From: "Tony Sidaway" minorityreport@bluebottle.com
Actually on "one-line articles", my preference is for articles (or at least article intros) that can fit into the first screen. This is an internet encyclopedia and if you can't say something useful in the first paragraph then the reader will wander off to another site. If an article can be written well as a single sentence, I think that's a good thing--indeed an ideal to aim for.
"Article intros that can fit into the first screen." Oh, absolutely, by all means.
Now I'm going to pretend that I didn't read that key qualification and tear off onto a rant.
ARTICLES that can fit into one screen? No, no, no. That's not an encyclopedia, that's the Britannica MICROpaedia.
An encyclopedia is not about data, it's about knowledge.

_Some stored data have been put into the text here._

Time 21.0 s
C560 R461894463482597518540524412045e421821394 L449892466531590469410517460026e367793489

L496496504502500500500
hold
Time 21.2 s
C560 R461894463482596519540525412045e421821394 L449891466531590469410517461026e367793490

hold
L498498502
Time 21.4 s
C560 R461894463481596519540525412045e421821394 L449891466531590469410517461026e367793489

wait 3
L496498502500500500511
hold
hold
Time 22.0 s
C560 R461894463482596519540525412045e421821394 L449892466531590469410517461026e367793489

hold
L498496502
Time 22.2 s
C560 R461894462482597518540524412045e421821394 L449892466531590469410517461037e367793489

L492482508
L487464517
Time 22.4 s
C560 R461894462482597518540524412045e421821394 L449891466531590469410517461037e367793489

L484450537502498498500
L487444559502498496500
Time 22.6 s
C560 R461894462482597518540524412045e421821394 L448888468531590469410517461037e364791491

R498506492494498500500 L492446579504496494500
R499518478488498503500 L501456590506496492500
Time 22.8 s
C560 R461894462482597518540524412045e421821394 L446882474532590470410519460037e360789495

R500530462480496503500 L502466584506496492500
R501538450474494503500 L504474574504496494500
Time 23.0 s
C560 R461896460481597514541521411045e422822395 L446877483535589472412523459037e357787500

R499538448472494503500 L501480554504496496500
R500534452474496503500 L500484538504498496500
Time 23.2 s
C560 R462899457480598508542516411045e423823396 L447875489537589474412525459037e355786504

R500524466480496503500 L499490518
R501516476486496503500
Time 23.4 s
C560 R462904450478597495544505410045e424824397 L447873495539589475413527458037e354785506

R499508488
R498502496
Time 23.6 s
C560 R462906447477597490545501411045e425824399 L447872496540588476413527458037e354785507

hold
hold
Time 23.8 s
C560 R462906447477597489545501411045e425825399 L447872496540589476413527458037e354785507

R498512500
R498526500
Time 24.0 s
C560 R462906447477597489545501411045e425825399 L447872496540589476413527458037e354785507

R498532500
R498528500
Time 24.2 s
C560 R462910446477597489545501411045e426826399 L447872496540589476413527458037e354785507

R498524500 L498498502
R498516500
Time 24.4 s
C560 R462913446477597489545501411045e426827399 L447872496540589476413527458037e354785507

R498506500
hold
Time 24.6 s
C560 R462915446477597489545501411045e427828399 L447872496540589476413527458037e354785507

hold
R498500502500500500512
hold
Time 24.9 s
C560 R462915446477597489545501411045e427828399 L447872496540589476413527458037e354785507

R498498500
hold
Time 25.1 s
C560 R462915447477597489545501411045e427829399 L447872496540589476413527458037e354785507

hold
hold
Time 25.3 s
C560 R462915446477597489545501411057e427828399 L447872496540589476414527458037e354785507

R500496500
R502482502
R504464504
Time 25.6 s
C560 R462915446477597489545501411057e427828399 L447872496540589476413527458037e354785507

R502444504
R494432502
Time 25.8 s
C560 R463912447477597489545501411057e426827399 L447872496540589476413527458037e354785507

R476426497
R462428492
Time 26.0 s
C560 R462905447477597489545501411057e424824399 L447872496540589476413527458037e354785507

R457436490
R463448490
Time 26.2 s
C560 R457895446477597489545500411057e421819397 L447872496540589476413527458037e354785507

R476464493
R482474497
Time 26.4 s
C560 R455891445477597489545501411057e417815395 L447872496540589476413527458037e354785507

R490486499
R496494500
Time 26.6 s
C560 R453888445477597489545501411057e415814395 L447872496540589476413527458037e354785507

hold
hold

An encyclopedia's job is to make knowledge _accessible_. An encyclopedia explains. An encyclopedia _instructs_. That's what the "-pedia" part is all about. An encyclopedia is supposed to synthesize and make sense of topics.
Why on earth does my public library's reference room even have an encyclopedia in it? (Several, in fact).
Why would anyone look up something in a twenty-volume encyclopedia when the library as a whole contains fifteen hundred times as many volumes? There probably isn't a single topic in the encyclopedia that isn't better dealt with in some standalone book. And it's just as easy for me to find that book in the library's computerized catalog as it is for me to open the encyclopedia's index.
So why do I use the library's encyclopedia?
Because the encyclopedia is selective, and because it synthesizes. Because when I don't want to read all the way through a 1,000 page book about the Bounty mutineers, it tells me about as much as I need and want to know.
Also, I know that the encyclopedia is going to present some broadly accepted mainstream view of the Bounty mutiny. If I just go to the history shelves, unless I first spend some time looking up book reviews, I won't know whether I'm reading a "standard" account or whether it's some kind of revisionist account with an axe to grind.
After I get _oriented_ by reading an encyclopedia article on the Bounty, or quadratic equations, or the history of jazz, then I'm ready to move on to the rest of the library.
(Now, the Micropaedia is about a third of the Britannica's total content. And a Micropaedia article is typically about, well, one screen. So, OK if someone wants to suggest that an appropriate balance for Wikipedia is for about a third of its content to be one-screen articles, OK).